1.5.1 Direct and Indirect Proofs

Direct Proof

Direct proof stands as a fundamental method in mathematics, affirming the truth of a statement through logical deductions and established axioms or theorems.

Definition and Basics

  • Direct Proof: This method validates a statement by establishing a logical sequence of deductions from given assumptions, using definitions, axioms, and previously proven theorems.
  • Logical Sequence: The proof must seamlessly transition from one logical step to the next, ensuring a coherent progression from the hypothesis to the conclusion.

Steps in Constructing a Direct Proof

  • Statement Identification: Clearly pinpoint the statement that requires proving.
  • Assumptions: Begin with the assumptions or given information that the proof will build upon.
  • Logical Progression: Employ logical steps and previously proven theorems to affirm the statement’s truth. This method is closely related to the approach used in proving sequences and series, where a similar foundational understanding is necessary.

Example: Direct Proof

Statement: If n is an even integer, then n squared is also even.

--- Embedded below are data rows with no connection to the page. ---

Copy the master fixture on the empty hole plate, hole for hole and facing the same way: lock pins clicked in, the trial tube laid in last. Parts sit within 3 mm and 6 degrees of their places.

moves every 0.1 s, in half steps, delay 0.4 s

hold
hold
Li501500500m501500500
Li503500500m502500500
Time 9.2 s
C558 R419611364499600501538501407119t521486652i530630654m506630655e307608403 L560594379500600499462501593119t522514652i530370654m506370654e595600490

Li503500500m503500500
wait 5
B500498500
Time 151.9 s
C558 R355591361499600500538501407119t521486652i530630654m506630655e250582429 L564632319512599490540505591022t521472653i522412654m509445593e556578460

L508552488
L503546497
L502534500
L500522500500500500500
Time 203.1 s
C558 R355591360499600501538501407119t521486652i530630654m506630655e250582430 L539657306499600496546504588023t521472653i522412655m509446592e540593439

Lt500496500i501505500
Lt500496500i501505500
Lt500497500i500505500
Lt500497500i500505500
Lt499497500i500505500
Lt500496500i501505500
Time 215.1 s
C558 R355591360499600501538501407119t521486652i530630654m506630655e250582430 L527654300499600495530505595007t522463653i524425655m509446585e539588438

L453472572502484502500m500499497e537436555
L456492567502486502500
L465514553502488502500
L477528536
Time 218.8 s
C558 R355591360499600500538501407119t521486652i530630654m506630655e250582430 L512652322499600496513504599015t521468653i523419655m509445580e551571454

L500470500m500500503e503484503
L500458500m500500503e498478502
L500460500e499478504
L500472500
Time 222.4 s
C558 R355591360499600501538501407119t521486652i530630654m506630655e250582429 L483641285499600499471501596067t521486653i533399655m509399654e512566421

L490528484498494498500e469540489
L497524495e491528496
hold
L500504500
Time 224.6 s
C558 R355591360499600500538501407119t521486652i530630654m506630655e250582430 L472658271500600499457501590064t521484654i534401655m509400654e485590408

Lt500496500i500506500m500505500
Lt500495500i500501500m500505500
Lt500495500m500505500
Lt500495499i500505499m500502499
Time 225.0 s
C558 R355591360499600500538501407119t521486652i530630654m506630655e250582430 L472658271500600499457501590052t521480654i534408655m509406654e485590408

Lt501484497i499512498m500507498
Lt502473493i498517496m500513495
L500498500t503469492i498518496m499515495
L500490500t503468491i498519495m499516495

  • Assumption: Let n be an even integer.
  • Definition: An even integer can be expressed as n = 2k, where k is an integer.
  • Calculation: n squared = (2k) squared = 4k squared = 2(2k squared).
  • Conclusion: Since n squared is divisible by 2, it is also an even integer.

For those interested in expanding their understanding of mathematical proofs, exploring the basics of mathematical induction can provide further insights into direct proofs and their applications.

Indirect Proof

Indirect proof, in contrast to direct proof, substantiates a statement by demonstrating that its negation is false. This category encompasses proof by contradiction and contrapositive proof.

1. Proof by Contradiction

Proof by contradiction, or "reductio ad absurdum", validates a statement by assuming its negation is true and demonstrating that this assumption leads to a contradiction.

Steps in Proof by Contradiction

  • Assume the Opposite: Begin by assuming that the negation of the statement is true.
  • Find a Contradiction: Employ logical reasoning to derive a contradiction from this assumption.
  • Conclusion: Conclude that the original statement must be true since its negation leads to a contradiction.

Example: Proof by Contradiction

Statement: There are infinitely many prime numbers.


  • Assume the Opposite: Suppose there are finitely many prime numbers.
  • Contradiction: Multiplying all the prime numbers together and adding 1 yields a number not divisible by any of the primes, contradicting the assumption.
  • Conclusion: Therefore, there must be infinitely many prime numbers. This method is akin to proving the polar form and de Moivre's theorem, where a contradiction establishes the foundation of the proof.
IB Maths Tutor Tip: Understanding the essence of direct and indirect proofs sharpens logical thinking, crucial for tackling complex mathematical arguments and fostering a deeper grasp of mathematical concepts.

2. Contrapositive Proof

Contrapositive proof validates a statement "If P, then Q" by affirming "If not Q, then not P".

Steps in Contrapositive Proof

1. Identify the Contrapositive: Determine the contrapositive of the statement.

2. Prove the Contrapositive: Utilize logical reasoning to validate the contrapositive.

3. Conclusion: Affirm that the original statement is true if the contrapositive is true.

Example: Contrapositive Proof

Statement: If n squared is odd, then n is odd.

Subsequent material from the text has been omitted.